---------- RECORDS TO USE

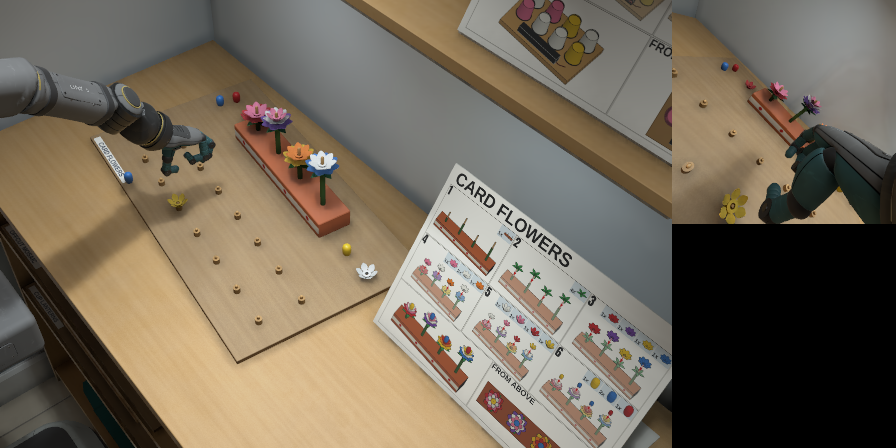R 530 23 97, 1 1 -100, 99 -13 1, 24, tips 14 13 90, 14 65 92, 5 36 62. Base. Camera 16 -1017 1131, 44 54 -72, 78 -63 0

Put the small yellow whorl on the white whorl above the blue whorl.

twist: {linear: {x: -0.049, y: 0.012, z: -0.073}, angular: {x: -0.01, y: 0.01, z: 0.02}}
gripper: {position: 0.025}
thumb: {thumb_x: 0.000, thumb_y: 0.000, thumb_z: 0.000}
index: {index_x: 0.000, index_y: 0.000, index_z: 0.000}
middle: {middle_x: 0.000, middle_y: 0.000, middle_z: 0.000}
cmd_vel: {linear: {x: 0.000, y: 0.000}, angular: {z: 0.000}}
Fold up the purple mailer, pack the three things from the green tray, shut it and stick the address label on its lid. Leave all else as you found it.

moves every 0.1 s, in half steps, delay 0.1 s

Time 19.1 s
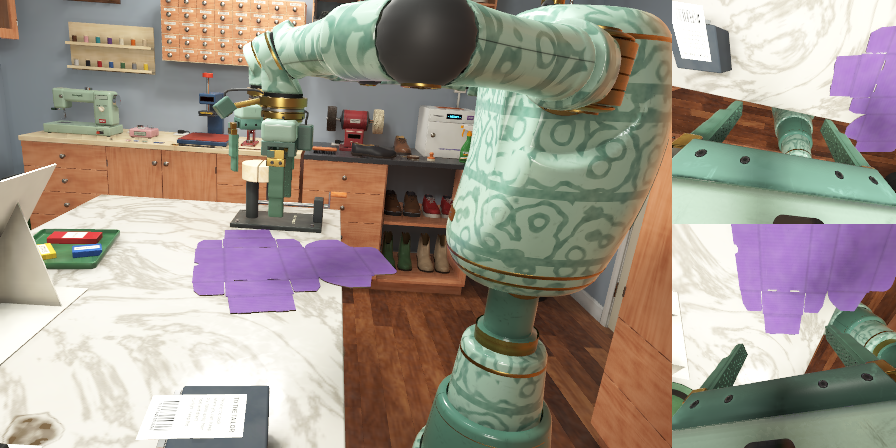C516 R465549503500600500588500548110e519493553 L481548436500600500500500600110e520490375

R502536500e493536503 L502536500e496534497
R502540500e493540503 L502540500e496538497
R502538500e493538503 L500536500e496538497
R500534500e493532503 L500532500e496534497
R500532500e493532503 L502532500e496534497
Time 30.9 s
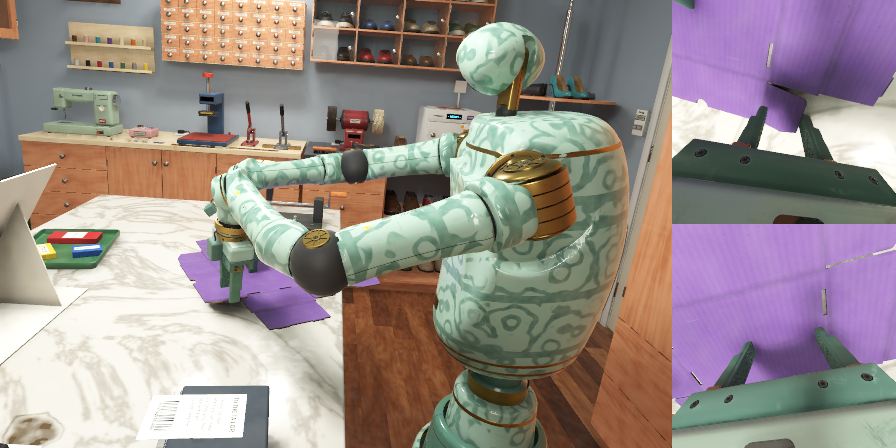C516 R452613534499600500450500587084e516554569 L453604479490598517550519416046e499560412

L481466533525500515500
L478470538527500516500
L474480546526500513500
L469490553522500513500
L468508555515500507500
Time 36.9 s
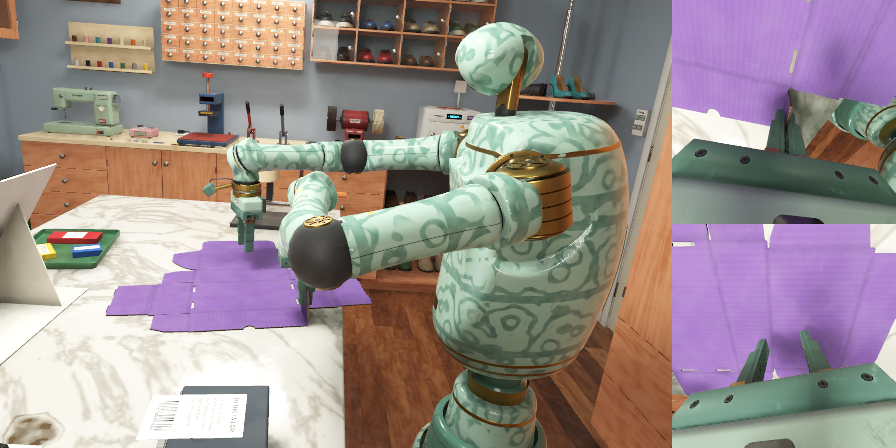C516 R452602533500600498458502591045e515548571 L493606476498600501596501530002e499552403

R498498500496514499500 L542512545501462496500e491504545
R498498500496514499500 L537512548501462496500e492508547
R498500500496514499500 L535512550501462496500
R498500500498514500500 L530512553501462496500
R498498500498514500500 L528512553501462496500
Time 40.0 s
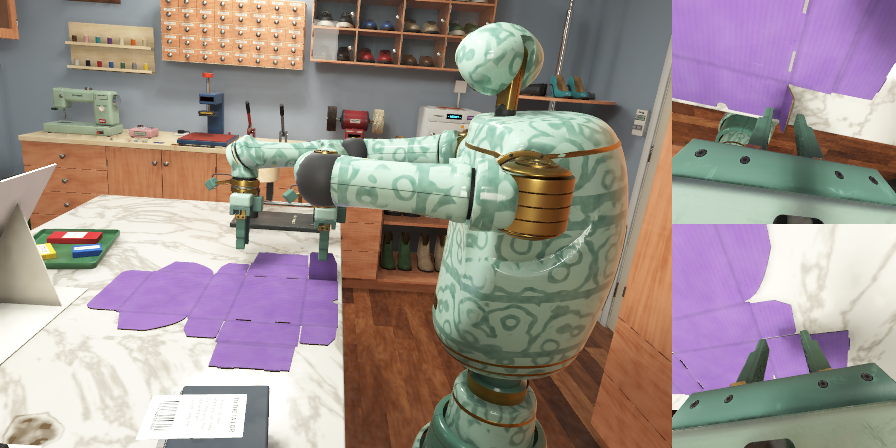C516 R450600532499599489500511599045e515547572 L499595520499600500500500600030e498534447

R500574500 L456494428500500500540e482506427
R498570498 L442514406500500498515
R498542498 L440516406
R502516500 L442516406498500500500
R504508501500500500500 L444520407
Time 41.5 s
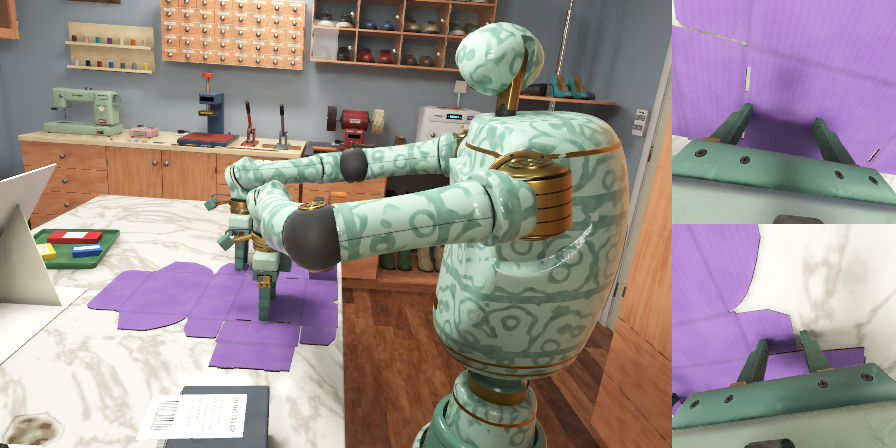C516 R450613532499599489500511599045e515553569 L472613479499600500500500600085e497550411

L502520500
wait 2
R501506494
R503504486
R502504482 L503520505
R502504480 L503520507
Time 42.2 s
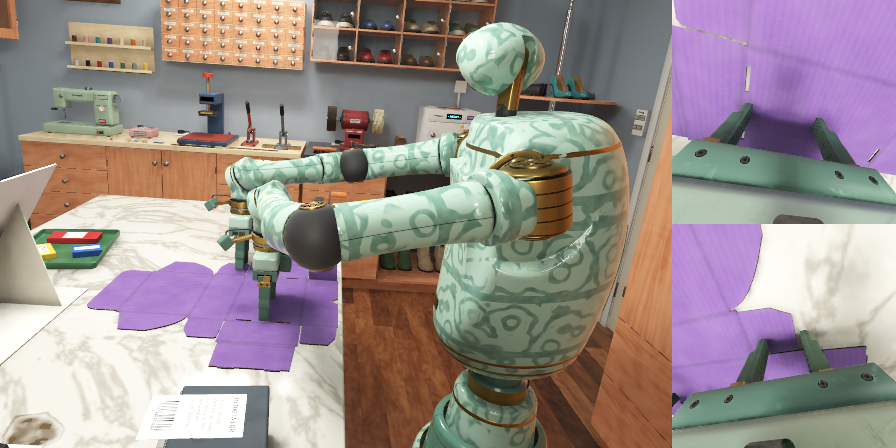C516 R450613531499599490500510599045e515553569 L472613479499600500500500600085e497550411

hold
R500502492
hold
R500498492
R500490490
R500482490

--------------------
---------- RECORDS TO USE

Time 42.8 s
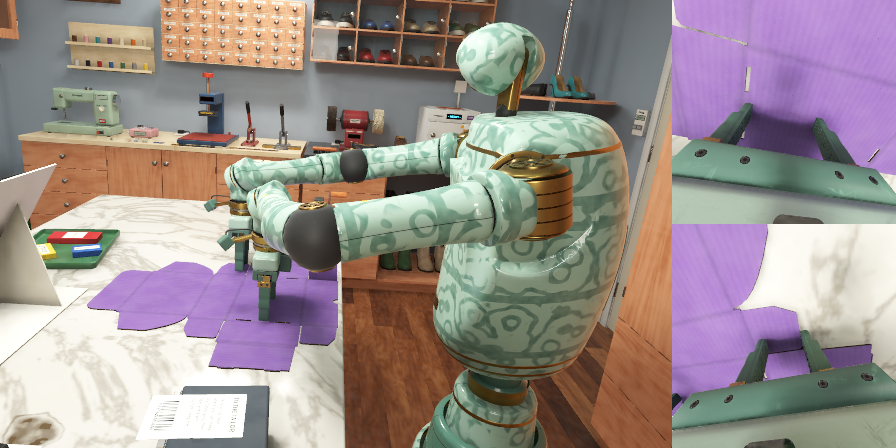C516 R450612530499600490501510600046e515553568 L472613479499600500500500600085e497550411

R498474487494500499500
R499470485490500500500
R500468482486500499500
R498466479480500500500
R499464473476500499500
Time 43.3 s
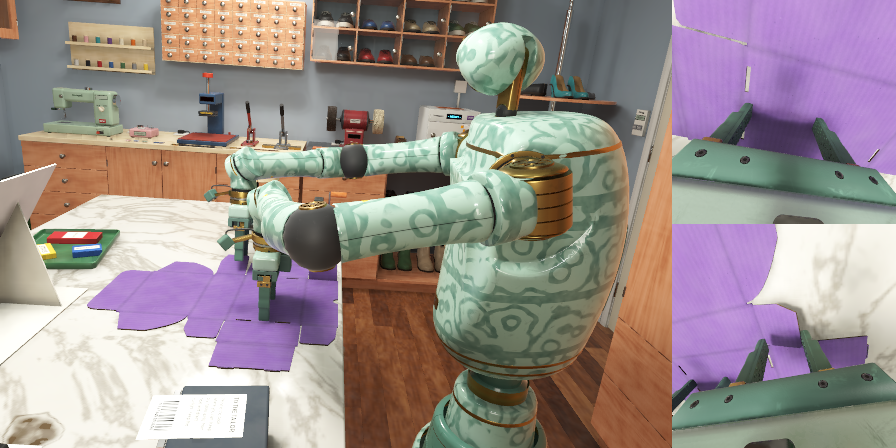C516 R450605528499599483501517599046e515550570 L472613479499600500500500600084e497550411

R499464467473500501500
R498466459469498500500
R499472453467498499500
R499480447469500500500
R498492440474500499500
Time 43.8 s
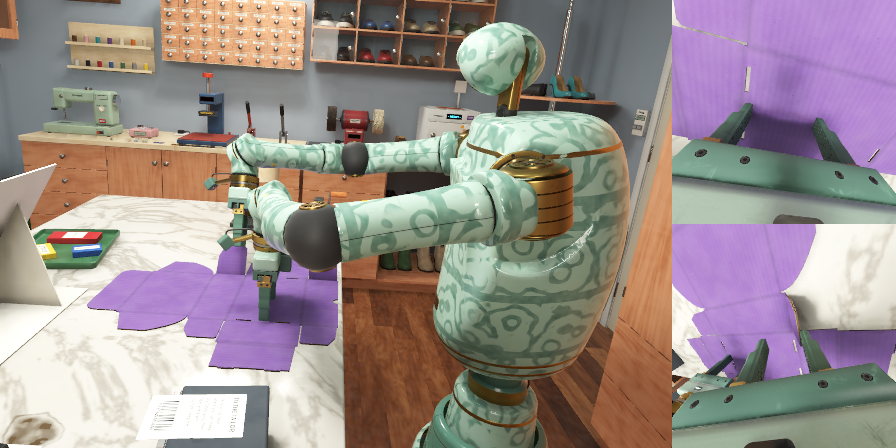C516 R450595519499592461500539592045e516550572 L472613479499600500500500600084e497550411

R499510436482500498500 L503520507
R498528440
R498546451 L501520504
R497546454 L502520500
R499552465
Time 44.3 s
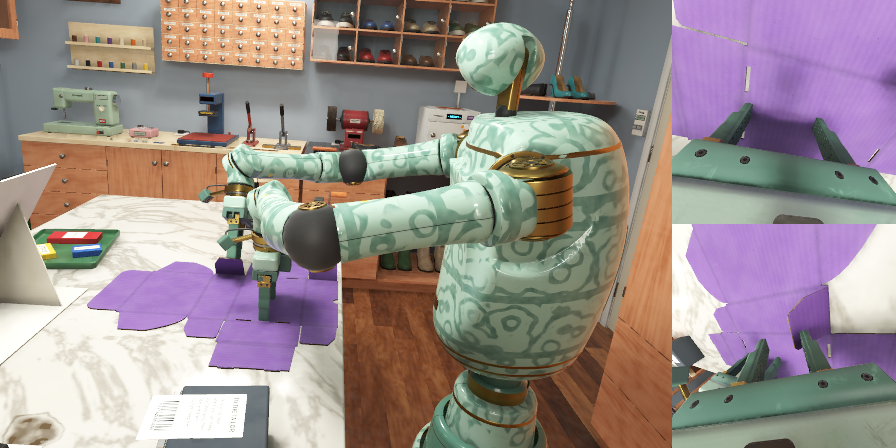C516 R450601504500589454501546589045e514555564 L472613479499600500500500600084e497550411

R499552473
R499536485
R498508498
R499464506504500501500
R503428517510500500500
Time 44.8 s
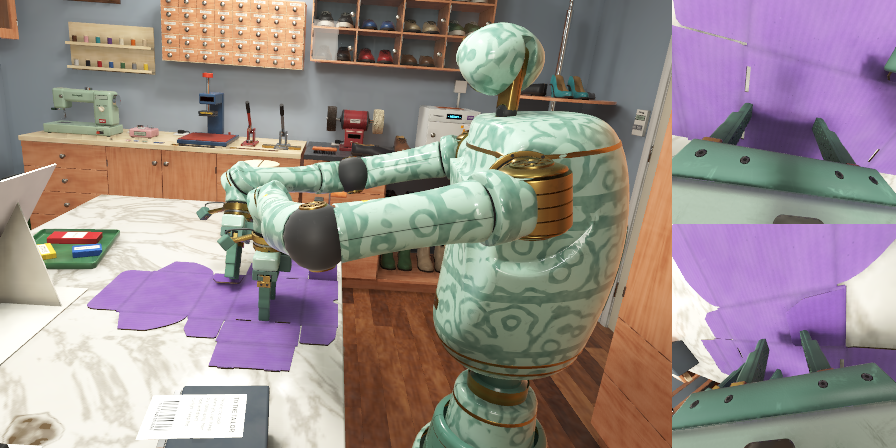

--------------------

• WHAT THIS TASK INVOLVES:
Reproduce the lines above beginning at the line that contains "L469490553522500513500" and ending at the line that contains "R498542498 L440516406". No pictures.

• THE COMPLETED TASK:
L469490553522500513500
L468508555515500507500
Time 36.9 s
C516 R452602533500600498458502591045e515548571 L493606476498600501596501530002e499552403

R498498500496514499500 L542512545501462496500e491504545
R498498500496514499500 L537512548501462496500e492508547
R498500500496514499500 L535512550501462496500
R498500500498514500500 L530512553501462496500
R498498500498514500500 L528512553501462496500
Time 40.0 s
C516 R450600532499599489500511599045e515547572 L499595520499600500500500600030e498534447

R500574500 L456494428500500500540e482506427
R498570498 L442514406500500498515
R498542498 L440516406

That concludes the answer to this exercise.